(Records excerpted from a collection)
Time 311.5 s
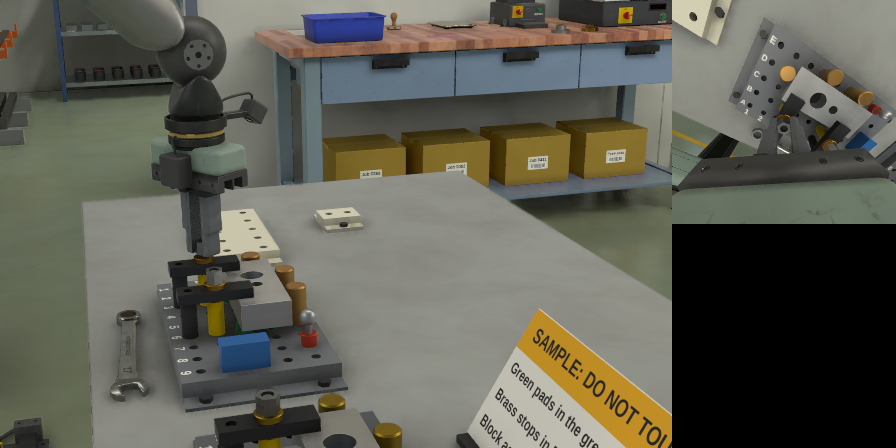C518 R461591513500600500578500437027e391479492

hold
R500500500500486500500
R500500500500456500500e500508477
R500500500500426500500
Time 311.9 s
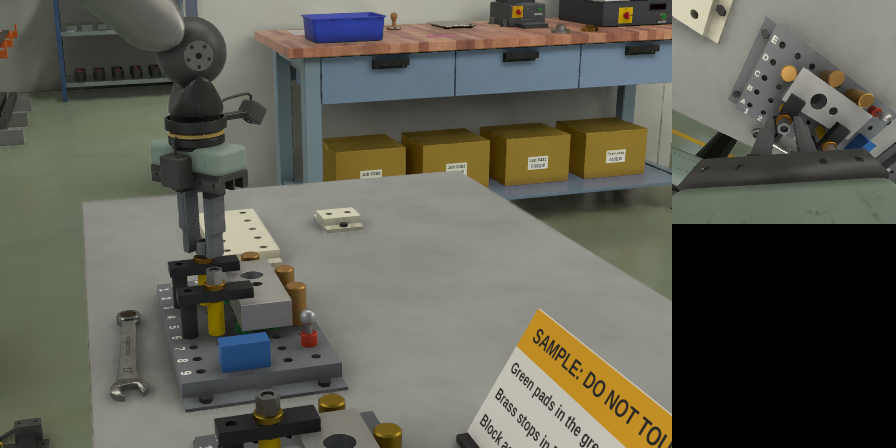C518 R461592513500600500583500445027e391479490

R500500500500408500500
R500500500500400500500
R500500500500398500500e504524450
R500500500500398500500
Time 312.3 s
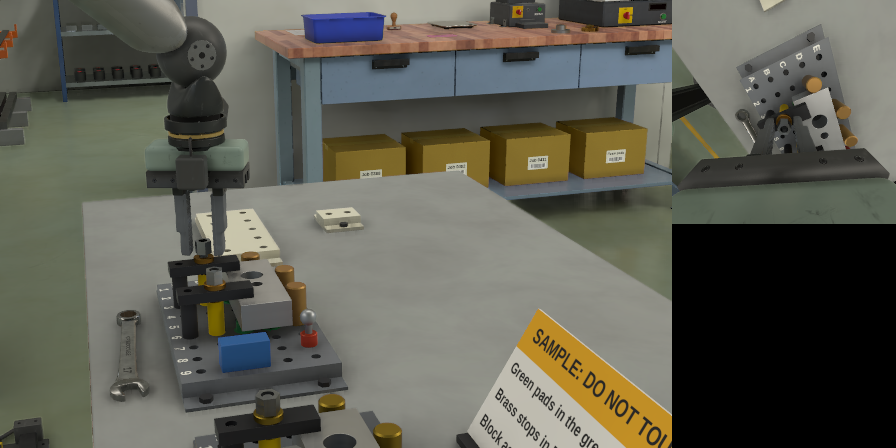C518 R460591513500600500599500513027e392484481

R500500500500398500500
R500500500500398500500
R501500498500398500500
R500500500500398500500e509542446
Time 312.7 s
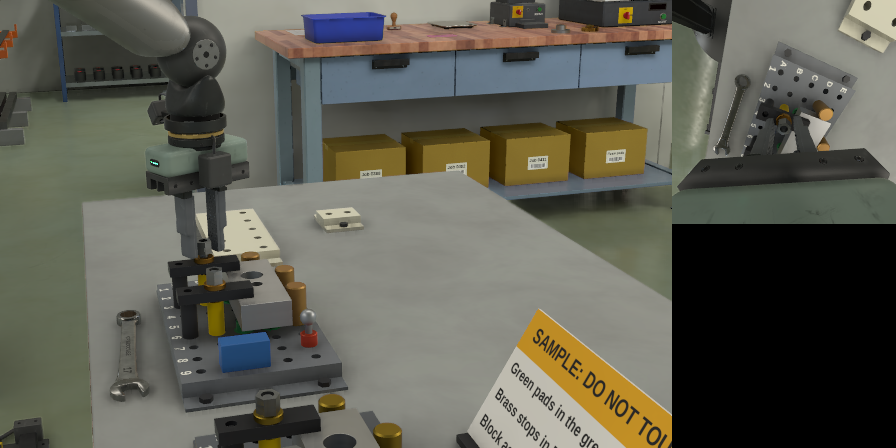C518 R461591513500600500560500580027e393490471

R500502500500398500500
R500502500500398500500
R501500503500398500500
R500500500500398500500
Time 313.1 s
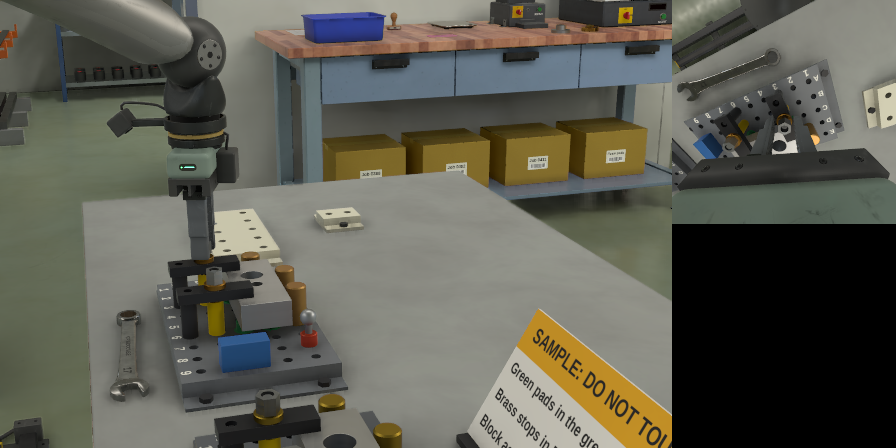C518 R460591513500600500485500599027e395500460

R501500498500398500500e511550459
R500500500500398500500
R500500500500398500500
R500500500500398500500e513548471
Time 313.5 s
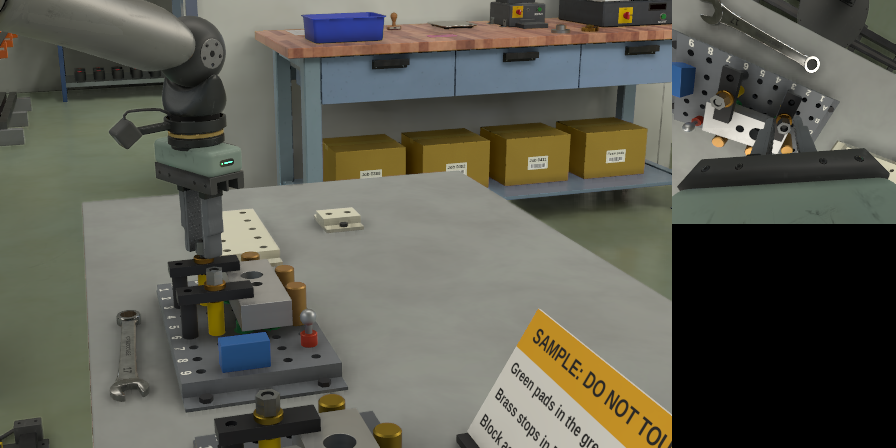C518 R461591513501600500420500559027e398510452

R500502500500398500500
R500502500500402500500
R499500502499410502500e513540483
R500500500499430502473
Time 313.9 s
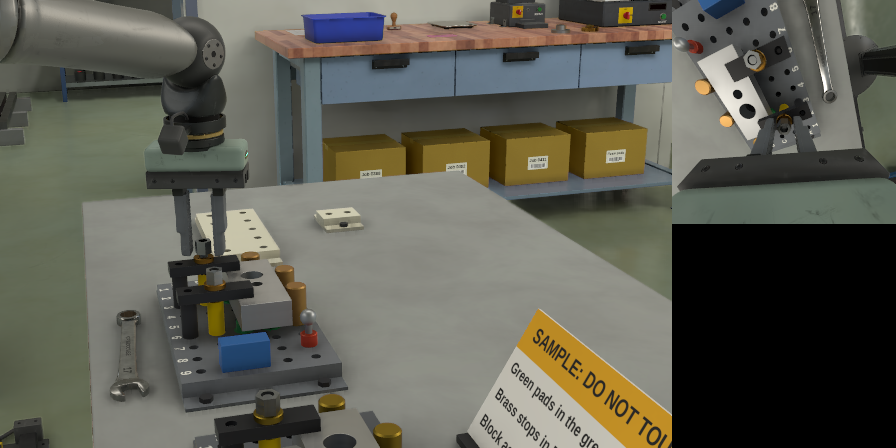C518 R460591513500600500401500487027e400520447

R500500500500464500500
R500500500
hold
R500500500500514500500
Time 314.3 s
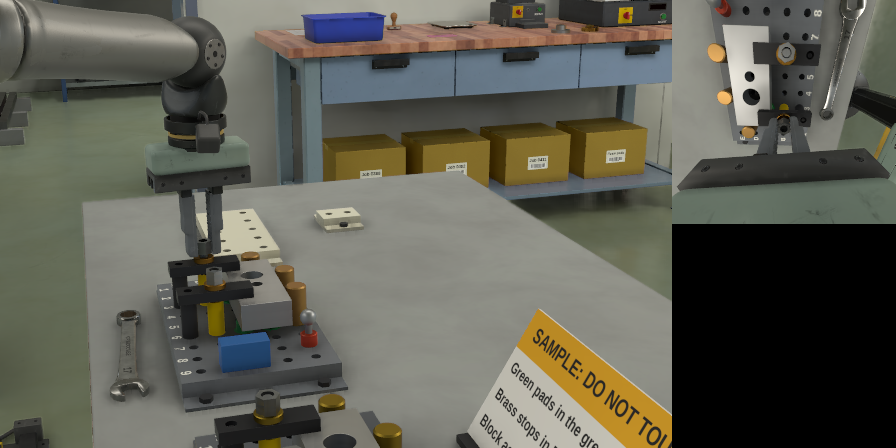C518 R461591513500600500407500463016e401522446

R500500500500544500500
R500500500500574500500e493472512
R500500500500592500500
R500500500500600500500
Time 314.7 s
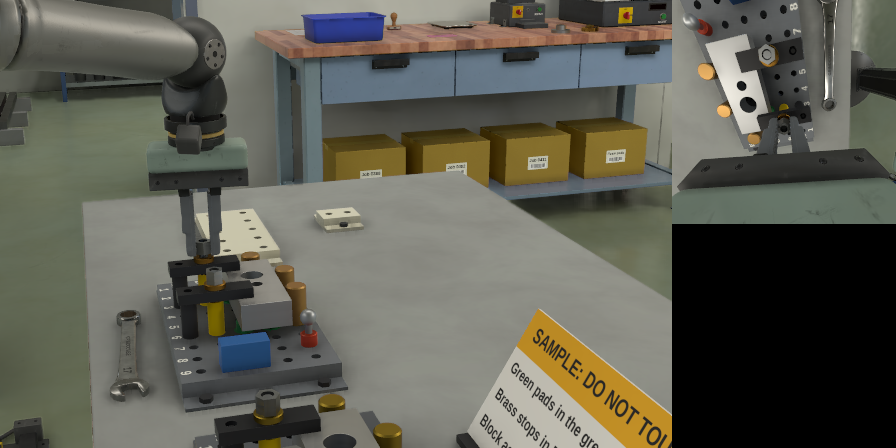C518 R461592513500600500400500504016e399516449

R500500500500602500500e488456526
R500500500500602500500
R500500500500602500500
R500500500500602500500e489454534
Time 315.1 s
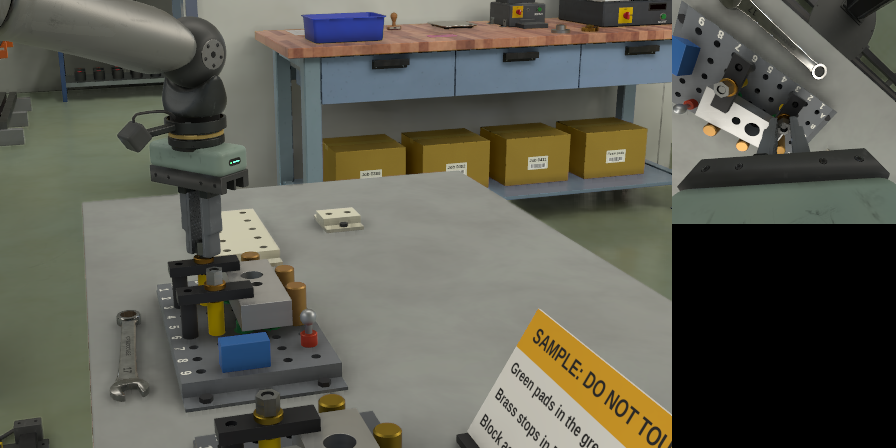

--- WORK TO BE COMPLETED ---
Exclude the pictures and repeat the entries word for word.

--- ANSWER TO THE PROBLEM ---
Time 311.5 s
C518 R461591513500600500578500437027e391479492

hold
R500500500500486500500
R500500500500456500500e500508477
R500500500500426500500
Time 311.9 s
C518 R461592513500600500583500445027e391479490

R500500500500408500500
R500500500500400500500
R500500500500398500500e504524450
R500500500500398500500
Time 312.3 s
C518 R460591513500600500599500513027e392484481

R500500500500398500500
R500500500500398500500
R501500498500398500500
R500500500500398500500e509542446
Time 312.7 s
C518 R461591513500600500560500580027e393490471

R500502500500398500500
R500502500500398500500
R501500503500398500500
R500500500500398500500
Time 313.1 s
C518 R460591513500600500485500599027e395500460

R501500498500398500500e511550459
R500500500500398500500
R500500500500398500500
R500500500500398500500e513548471
Time 313.5 s
C518 R461591513501600500420500559027e398510452

R500502500500398500500
R500502500500402500500
R499500502499410502500e513540483
R500500500499430502473
Time 313.9 s
C518 R460591513500600500401500487027e400520447

R500500500500464500500
R500500500
hold
R500500500500514500500
Time 314.3 s
C518 R461591513500600500407500463016e401522446

R500500500500544500500
R500500500500574500500e493472512
R500500500500592500500
R500500500500600500500
Time 314.7 s
C518 R461592513500600500400500504016e399516449

R500500500500602500500e488456526
R500500500500602500500
R500500500500602500500
R500500500500602500500e489454534
Time 315.1 s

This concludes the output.